Yaşam döngüleri, İzlanda’nın kısa yaz mevsiminin avantajlarından yararlanacak şekilde zamanlanmıştır ve daha soğuk aylar gelmeden önce geliştirmeyi hızla tamamlarlar.

Davranışsal olarak bu sivrisinekler, esas olarak şafak vakti, akşam karanlığı ve gece beslendikleri için sinsi ve fırsatçı kalırlar ve etkili bir şekilde çoğalırken tespit edilmeyi en aza indirirler.

Yumurtaları aynı zamanda gizli su kaynaklarında da uzun süre hayatta kalabiliyor, bu da popülasyonların sessizce genişlemesine ve çevresel zorluklara rağmen varlığını sürdürmesine olanak tanıyor.

Soğuğa tolerans, üreme esnekliği ve gizli beslenme alışkanlıklarının bu birleşimi, türün daha önce düşman olan bir ekosisteme nasıl etkili bir şekilde uyum sağladığını gösteriyor.

Bilim insanları sivrisineklerin varlığının daha geniş ekolojik ve sağlık etkileri olabileceği konusunda uyardı. İzlanda’da herhangi bir salgın geçmişi olmamasına rağmen sivrisinekler sıtma, dang humması ve chikungunya gibi ölümcül hastalıkların taşıyıcılarıdır

Keşif, sivrisineklerin artık Antarktika dışında dünyanın her yerinde bulunduğu anlamına geliyor

Entomologlar, İzlanda’da şu anda sivrisinek kaynaklı hastalık salgını olmamasına rağmen, böceklerin yeni ortamlarda gelişebilme yeteneğinin, patojenlerin ortaya çıkması durumunda gelecekteki sağlık riskleri potansiyelini gösterdiği konusunda uyardı.

Varlıkları aynı zamanda yerel ekosistemleri de değiştirebilir, yırtıcı hayvanlar için yeni bir besin kaynağı sağlarken aynı zamanda kaynaklar için yerli böceklerle rekabet edebilir.

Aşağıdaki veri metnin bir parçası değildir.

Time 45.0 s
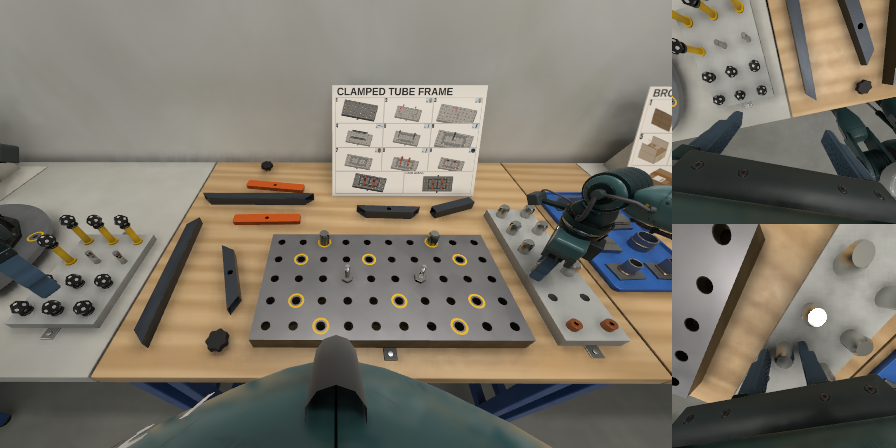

Hjaltason’un gözlemi, kamuya açık raporlamanın popülasyonları izlemeye ve yetkilileri ortaya çıkan tehditlere karşı nasıl uyarmaya nasıl yardımcı olabileceğini örneklendirdiğinden, yurttaş bilim adamları sivrisineklerin yayılmasının izlenmesinde önemli bir rol oynadılar.

iNaturalist, Mosquito Alert ve NASA’nın GLOBE Observer’ı gibi uygulamalar, halkın gözlemlerle ilgili verilere katkıda bulunmasına olanak tanıyarak bilim adamlarının böceklerin devam eden adaptasyonunu ve genişlemesini belgelemesine yardımcı oluyor.

İzlanda’daki sivrisinek istilası daha büyük bir küresel modelin altını çiziyor: Artan sıcaklıklar sivrisineklerin bir zamanlar güvenli kabul edilen bölgelerde hayatta kalmasına olanak tanıyor.

Türün yeni habitatlardan yararlanma, verimli bir şekilde üreme ve zorlu iklimlerde hayatta kalma yeteneği, daha önce erişilemeyen bölgeleri kolonileştirmek için ne kadar etkili bir şekilde geliştiğini gösteriyor.